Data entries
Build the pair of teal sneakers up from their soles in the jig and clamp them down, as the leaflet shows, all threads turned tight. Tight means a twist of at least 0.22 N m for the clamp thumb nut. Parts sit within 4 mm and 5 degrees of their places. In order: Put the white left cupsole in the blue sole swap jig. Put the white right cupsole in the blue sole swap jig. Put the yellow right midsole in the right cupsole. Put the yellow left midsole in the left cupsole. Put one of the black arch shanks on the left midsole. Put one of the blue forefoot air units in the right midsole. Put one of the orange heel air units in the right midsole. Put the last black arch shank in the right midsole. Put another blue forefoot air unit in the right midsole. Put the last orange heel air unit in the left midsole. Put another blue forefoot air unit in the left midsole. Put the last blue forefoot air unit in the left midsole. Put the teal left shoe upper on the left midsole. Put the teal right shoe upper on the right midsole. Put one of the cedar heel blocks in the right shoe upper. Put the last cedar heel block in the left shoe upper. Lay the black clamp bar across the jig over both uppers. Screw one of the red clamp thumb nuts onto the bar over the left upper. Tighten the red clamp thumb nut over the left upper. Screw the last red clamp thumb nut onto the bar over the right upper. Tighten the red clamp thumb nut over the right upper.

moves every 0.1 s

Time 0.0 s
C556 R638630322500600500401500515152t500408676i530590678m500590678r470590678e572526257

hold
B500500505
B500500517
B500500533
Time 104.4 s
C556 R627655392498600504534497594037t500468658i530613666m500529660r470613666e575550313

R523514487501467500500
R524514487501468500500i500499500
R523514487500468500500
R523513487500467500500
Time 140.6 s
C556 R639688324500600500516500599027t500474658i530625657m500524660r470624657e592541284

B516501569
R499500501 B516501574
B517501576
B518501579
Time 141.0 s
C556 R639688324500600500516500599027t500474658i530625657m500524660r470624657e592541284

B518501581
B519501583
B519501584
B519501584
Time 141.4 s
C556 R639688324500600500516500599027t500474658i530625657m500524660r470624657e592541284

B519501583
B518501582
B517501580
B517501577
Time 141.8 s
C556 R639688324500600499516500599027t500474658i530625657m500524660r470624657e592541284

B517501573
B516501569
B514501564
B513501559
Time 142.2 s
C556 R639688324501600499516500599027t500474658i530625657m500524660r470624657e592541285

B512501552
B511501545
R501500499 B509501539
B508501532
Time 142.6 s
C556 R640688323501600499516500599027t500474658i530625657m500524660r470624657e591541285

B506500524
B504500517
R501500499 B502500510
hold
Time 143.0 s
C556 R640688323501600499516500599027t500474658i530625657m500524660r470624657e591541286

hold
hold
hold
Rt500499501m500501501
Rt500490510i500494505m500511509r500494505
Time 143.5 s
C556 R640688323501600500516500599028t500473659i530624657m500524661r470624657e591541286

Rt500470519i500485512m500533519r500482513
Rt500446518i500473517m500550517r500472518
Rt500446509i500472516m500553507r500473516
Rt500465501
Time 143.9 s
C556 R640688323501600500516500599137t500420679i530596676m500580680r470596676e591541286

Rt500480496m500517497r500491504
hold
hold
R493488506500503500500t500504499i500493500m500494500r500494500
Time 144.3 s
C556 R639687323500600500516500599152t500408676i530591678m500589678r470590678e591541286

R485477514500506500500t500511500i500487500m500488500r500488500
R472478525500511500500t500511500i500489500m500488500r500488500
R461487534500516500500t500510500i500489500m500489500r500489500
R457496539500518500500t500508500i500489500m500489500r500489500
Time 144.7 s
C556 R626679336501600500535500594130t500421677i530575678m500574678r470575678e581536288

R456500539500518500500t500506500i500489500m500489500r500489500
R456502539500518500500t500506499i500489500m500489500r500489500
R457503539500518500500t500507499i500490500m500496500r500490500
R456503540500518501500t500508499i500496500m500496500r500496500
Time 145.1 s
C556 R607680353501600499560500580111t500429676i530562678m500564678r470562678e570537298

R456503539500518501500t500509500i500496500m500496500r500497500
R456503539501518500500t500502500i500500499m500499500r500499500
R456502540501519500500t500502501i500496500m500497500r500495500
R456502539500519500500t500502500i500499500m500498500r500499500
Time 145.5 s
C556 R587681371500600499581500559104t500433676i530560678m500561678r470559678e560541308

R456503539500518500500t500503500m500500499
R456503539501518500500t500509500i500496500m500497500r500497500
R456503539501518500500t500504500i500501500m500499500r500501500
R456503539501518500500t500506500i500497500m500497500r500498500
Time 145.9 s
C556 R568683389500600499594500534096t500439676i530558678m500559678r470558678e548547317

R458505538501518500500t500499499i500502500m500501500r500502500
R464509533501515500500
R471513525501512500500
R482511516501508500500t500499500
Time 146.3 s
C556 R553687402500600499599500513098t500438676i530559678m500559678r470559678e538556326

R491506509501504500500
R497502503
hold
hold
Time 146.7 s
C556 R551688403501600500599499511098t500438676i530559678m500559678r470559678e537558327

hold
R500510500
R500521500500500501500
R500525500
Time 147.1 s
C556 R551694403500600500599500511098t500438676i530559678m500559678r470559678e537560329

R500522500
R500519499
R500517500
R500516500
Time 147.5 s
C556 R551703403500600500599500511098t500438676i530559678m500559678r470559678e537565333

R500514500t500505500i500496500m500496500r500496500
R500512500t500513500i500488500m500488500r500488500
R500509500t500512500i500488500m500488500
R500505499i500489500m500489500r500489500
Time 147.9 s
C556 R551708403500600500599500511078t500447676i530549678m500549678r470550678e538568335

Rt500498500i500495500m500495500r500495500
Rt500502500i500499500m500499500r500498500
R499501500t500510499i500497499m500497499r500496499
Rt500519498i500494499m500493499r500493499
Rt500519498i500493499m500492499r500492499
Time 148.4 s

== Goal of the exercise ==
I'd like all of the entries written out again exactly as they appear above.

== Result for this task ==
Build the pair of teal sneakers up from their soles in the jig and clamp them down, as the leaflet shows, all threads turned tight. Tight means a twist of at least 0.22 N m for the clamp thumb nut. Parts sit within 4 mm and 5 degrees of their places. In order: Put the white left cupsole in the blue sole swap jig. Put the white right cupsole in the blue sole swap jig. Put the yellow right midsole in the right cupsole. Put the yellow left midsole in the left cupsole. Put one of the black arch shanks on the left midsole. Put one of the blue forefoot air units in the right midsole. Put one of the orange heel air units in the right midsole. Put the last black arch shank in the right midsole. Put another blue forefoot air unit in the right midsole. Put the last orange heel air unit in the left midsole. Put another blue forefoot air unit in the left midsole. Put the last blue forefoot air unit in the left midsole. Put the teal left shoe upper on the left midsole. Put the teal right shoe upper on the right midsole. Put one of the cedar heel blocks in the right shoe upper. Put the last cedar heel block in the left shoe upper. Lay the black clamp bar across the jig over both uppers. Screw one of the red clamp thumb nuts onto the bar over the left upper. Tighten the red clamp thumb nut over the left upper. Screw the last red clamp thumb nut onto the bar over the right upper. Tighten the red clamp thumb nut over the right upper.

moves every 0.1 s

Time 0.0 s
C556 R638630322500600500401500515152t500408676i530590678m500590678r470590678e572526257

hold
B500500505
B500500517
B500500533
Time 104.4 s
C556 R627655392498600504534497594037t500468658i530613666m500529660r470613666e575550313

R523514487501467500500
R524514487501468500500i500499500
R523514487500468500500
R523513487500467500500
Time 140.6 s
C556 R639688324500600500516500599027t500474658i530625657m500524660r470624657e592541284

B516501569
R499500501 B516501574
B517501576
B518501579
Time 141.0 s
C556 R639688324500600500516500599027t500474658i530625657m500524660r470624657e592541284

B518501581
B519501583
B519501584
B519501584
Time 141.4 s
C556 R639688324500600500516500599027t500474658i530625657m500524660r470624657e592541284

B519501583
B518501582
B517501580
B517501577
Time 141.8 s
C556 R639688324500600499516500599027t500474658i530625657m500524660r470624657e592541284

B517501573
B516501569
B514501564
B513501559
Time 142.2 s
C556 R639688324501600499516500599027t500474658i530625657m500524660r470624657e592541285

B512501552
B511501545
R501500499 B509501539
B508501532
Time 142.6 s
C556 R640688323501600499516500599027t500474658i530625657m500524660r470624657e591541285

B506500524
B504500517
R501500499 B502500510
hold
Time 143.0 s
C556 R640688323501600499516500599027t500474658i530625657m500524660r470624657e591541286

hold
hold
hold
Rt500499501m500501501
Rt500490510i500494505m500511509r500494505
Time 143.5 s
C556 R640688323501600500516500599028t500473659i530624657m500524661r470624657e591541286

Rt500470519i500485512m500533519r500482513
Rt500446518i500473517m500550517r500472518
Rt500446509i500472516m500553507r500473516
Rt500465501
Time 143.9 s
C556 R640688323501600500516500599137t500420679i530596676m500580680r470596676e591541286

Rt500480496m500517497r500491504
hold
hold
R493488506500503500500t500504499i500493500m500494500r500494500
Time 144.3 s
C556 R639687323500600500516500599152t500408676i530591678m500589678r470590678e591541286

R485477514500506500500t500511500i500487500m500488500r500488500
R472478525500511500500t500511500i500489500m500488500r500488500
R461487534500516500500t500510500i500489500m500489500r500489500
R457496539500518500500t500508500i500489500m500489500r500489500
Time 144.7 s
C556 R626679336501600500535500594130t500421677i530575678m500574678r470575678e581536288

R456500539500518500500t500506500i500489500m500489500r500489500
R456502539500518500500t500506499i500489500m500489500r500489500
R457503539500518500500t500507499i500490500m500496500r500490500
R456503540500518501500t500508499i500496500m500496500r500496500
Time 145.1 s
C556 R607680353501600499560500580111t500429676i530562678m500564678r470562678e570537298

R456503539500518501500t500509500i500496500m500496500r500497500
R456503539501518500500t500502500i500500499m500499500r500499500
R456502540501519500500t500502501i500496500m500497500r500495500
R456502539500519500500t500502500i500499500m500498500r500499500
Time 145.5 s
C556 R587681371500600499581500559104t500433676i530560678m500561678r470559678e560541308

R456503539500518500500t500503500m500500499
R456503539501518500500t500509500i500496500m500497500r500497500
R456503539501518500500t500504500i500501500m500499500r500501500
R456503539501518500500t500506500i500497500m500497500r500498500
Time 145.9 s
C556 R568683389500600499594500534096t500439676i530558678m500559678r470558678e548547317

R458505538501518500500t500499499i500502500m500501500r500502500
R464509533501515500500
R471513525501512500500
R482511516501508500500t500499500
Time 146.3 s
C556 R553687402500600499599500513098t500438676i530559678m500559678r470559678e538556326

R491506509501504500500
R497502503
hold
hold
Time 146.7 s
C556 R551688403501600500599499511098t500438676i530559678m500559678r470559678e537558327

hold
R500510500
R500521500500500501500
R500525500
Time 147.1 s
C556 R551694403500600500599500511098t500438676i530559678m500559678r470559678e537560329

R500522500
R500519499
R500517500
R500516500
Time 147.5 s
C556 R551703403500600500599500511098t500438676i530559678m500559678r470559678e537565333

R500514500t500505500i500496500m500496500r500496500
R500512500t500513500i500488500m500488500r500488500
R500509500t500512500i500488500m500488500
R500505499i500489500m500489500r500489500
Time 147.9 s
C556 R551708403500600500599500511078t500447676i530549678m500549678r470550678e538568335

Rt500498500i500495500m500495500r500495500
Rt500502500i500499500m500499500r500498500
R499501500t500510499i500497499m500497499r500496499
Rt500519498i500494499m500493499r500493499
Rt500519498i500493499m500492499r500492499
Time 148.4 s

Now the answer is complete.